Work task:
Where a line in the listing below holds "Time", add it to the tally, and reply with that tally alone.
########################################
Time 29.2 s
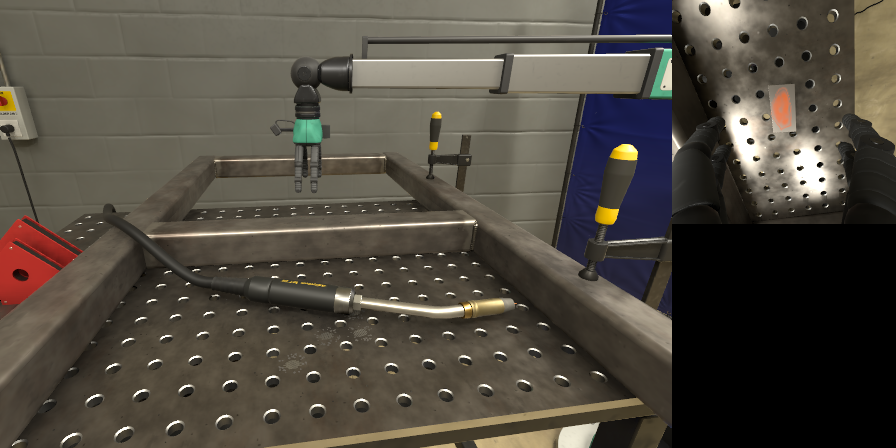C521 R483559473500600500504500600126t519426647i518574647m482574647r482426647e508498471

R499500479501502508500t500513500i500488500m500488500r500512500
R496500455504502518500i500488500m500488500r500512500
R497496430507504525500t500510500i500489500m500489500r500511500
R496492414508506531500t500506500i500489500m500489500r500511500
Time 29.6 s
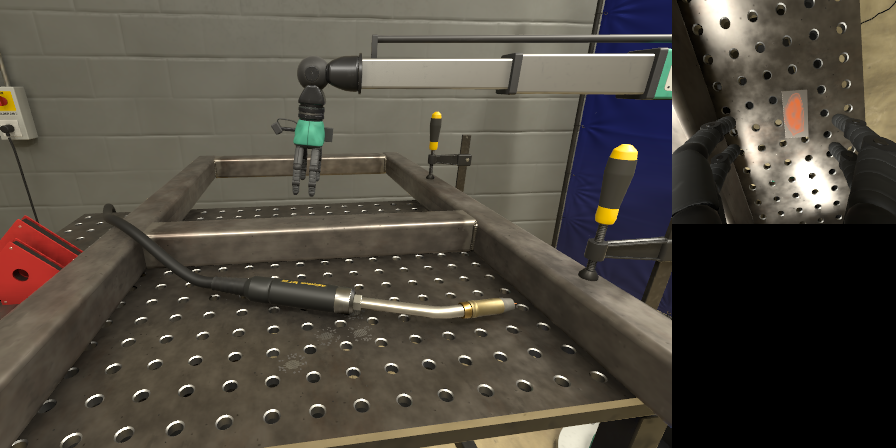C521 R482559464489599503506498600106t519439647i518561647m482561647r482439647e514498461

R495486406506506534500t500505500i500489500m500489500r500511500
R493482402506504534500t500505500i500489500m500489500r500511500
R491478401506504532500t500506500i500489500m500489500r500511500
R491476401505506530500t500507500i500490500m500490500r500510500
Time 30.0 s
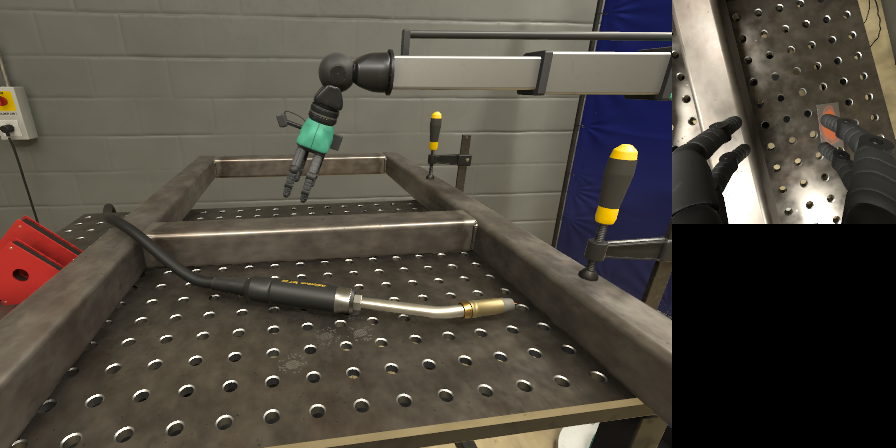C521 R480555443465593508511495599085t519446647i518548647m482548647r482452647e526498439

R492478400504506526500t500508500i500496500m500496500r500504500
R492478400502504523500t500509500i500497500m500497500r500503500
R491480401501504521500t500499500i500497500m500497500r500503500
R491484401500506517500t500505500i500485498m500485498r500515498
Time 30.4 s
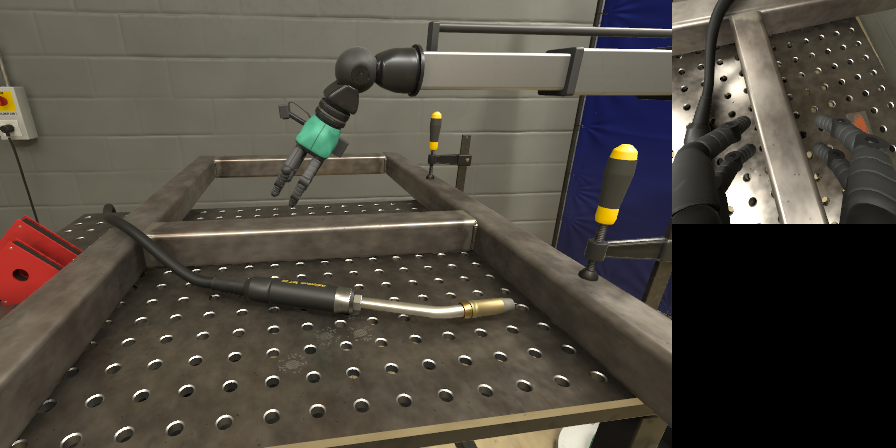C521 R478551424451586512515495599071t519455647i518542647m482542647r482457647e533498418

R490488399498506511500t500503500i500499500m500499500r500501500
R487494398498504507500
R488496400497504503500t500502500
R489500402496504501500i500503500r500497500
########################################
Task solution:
4